On Mon 20-10-14 21:56:18, Oleg Nesterov wrote:
> On 10/20, Oleg Nesterov wrote:
> >
> > And I agree that it
> > is hardly possible to close this race, and this patch makes the things
> > better.
> 
> speaking of "partial" fixes for oom problems...
> 
> Perhaps the patch below makes sense? Sure, it is racy, but probably
> better than nothing. And in any case (imo) this SIGNAL_GROUP_COREDUMP
> check doesn't look bad, the coredumping task can consume more memory,
> and we can't assume it is going to actually exit soon.

I am not familiar with this area much (it is too scary...).
I guess the issue is that OOM killer might try to kill a task which is
currently in the middle of cordumping which is not killable, right? And
if it is blocked on memory allocation then we are effectively dead
locked. Right?

Wouldn't it be better to make coredumping killable? Is this even
possible?

> And at least we can kill that ugly and wrong ptrace check.

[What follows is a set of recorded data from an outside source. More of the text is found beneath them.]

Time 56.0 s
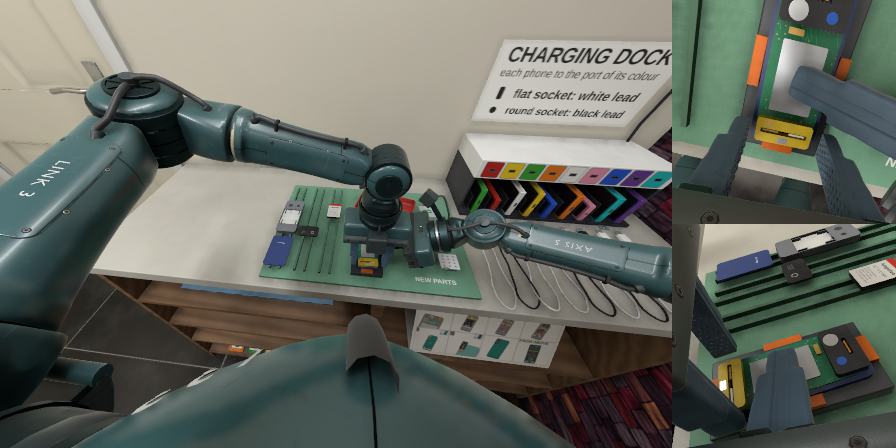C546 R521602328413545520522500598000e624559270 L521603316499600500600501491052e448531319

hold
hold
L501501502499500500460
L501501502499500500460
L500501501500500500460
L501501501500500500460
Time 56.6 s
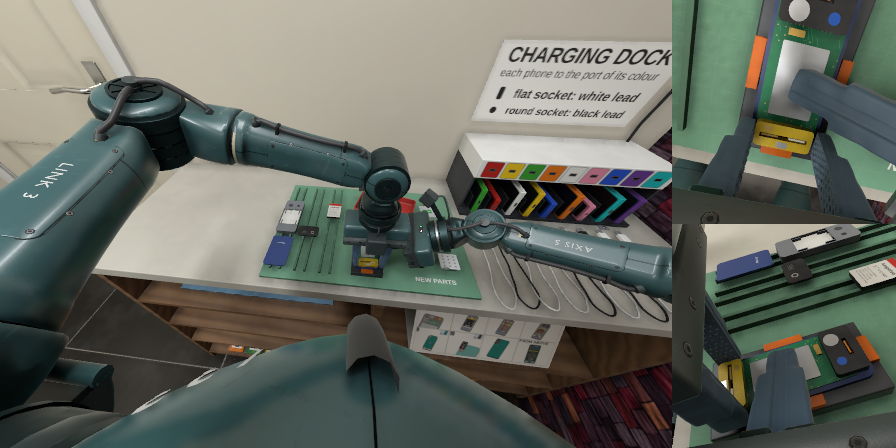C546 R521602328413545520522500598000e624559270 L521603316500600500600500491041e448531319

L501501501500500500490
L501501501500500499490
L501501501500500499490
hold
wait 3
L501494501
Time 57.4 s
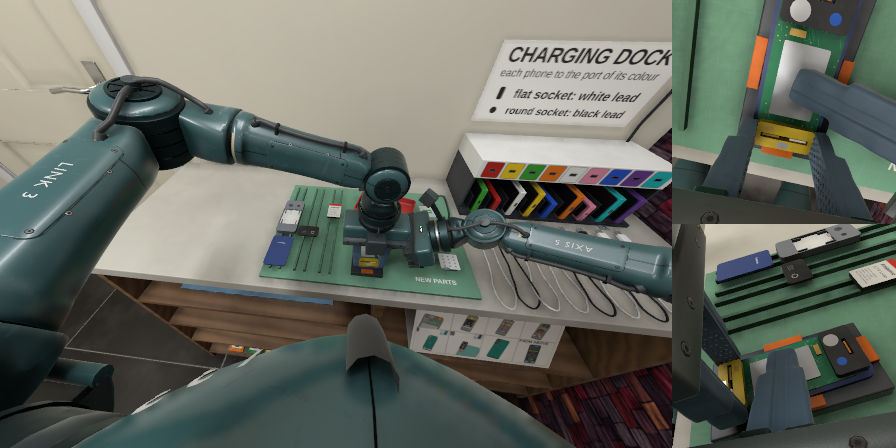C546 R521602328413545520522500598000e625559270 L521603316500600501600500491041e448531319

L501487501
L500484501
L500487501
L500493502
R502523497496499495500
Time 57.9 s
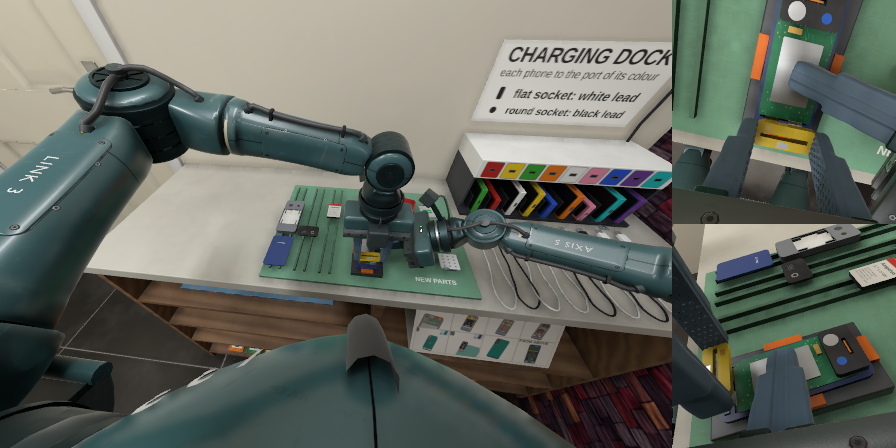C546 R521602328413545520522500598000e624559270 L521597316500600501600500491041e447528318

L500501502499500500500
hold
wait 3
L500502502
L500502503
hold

Why is the ptrace check wrong? PF_EXITING should be set after
ptrace_event(PTRACE_EVENT_EXIT, code). But then I can see
unlikely(tsk->flags & PF_EXITING) check right after PTRACE_EVENT_EXIT
notification. Is this the thing?

But I do not get why we do not have to care about PTRACE_EVENT_EXIT once
SIGNAL_GROUP_COREDUMP is checked anymore or how they are related? What
prevents the original issue when the OOM victim is blocked by ptrace for
ever?

> What do you think?
> 
> Oleg.
> 
> --- x/mm/oom_kill.c
> +++ x/mm/oom_kill.c
> @@ -254,6 +254,12 @@ static enum oom_constraint constrained_alloc(struct zonelist *zonelist,
>  }
>  #endif
>  
> +static inline bool task_will_free_mem(struct task_struct *task)
> +{
> +	return (task->flags & PF_EXITING) &&
> +		!(task->signal->flags & SIGNAL_GROUP_COREDUMP);
> +}
> +
>  enum oom_scan_t oom_scan_process_thread(struct task_struct *task,
>  		unsigned long totalpages, const nodemask_t *nodemask,
>  		bool force_kill)
> @@ -281,14 +287,9 @@ enum oom_scan_t oom_scan_process_thread(struct task_struct *task,
>  	if (oom_task_origin(task))
>  		return OOM_SCAN_SELECT;
>  
> -	if (task->flags & PF_EXITING && !force_kill) {
> -		/*
> -		 * If this task is not being ptraced on exit, then wait for it
> -		 * to finish before killing some other task unnecessarily.
> -		 */
> -		if (!(task->group_leader->ptrace & PT_TRACE_EXIT))
> -			return OOM_SCAN_ABORT;
> -	}
> +	if (task_will_free_mem(task) && !force_kill)
> +		return OOM_SCAN_ABORT;
> +
>  	return OOM_SCAN_OK;
>  }
>  
> @@ -426,7 +427,7 @@ void oom_kill_process(struct task_struct *p, gfp_t gfp_mask, int order,
>  	 * If the task is already exiting, don't alarm the sysadmin or kill
>  	 * its children or threads, just set TIF_MEMDIE so it can die quickly
>  	 */
> -	if (p->flags & PF_EXITING) {
> +	if (task_will_free_mem(p)) {
>  		set_tsk_thread_flag(p, TIF_MEMDIE);
>  		put_task_struct(p);
>  		return;
> @@ -632,7 +633,7 @@ void out_of_memory(struct zonelist *zonelist, gfp_t gfp_mask,
>  	 * select it.  The goal is to allow it to allocate so that it may
>  	 * quickly exit and free its memory.
>  	 */
> -	if (fatal_signal_pending(current) || current->flags & PF_EXITING) {
> +	if (fatal_signal_pending(current) || task_will_free_mem(current)) {
>  		set_thread_flag(TIF_MEMDIE);
>  		return;
>  	}
> 

-- 
Michal Hocko
SUSE Labs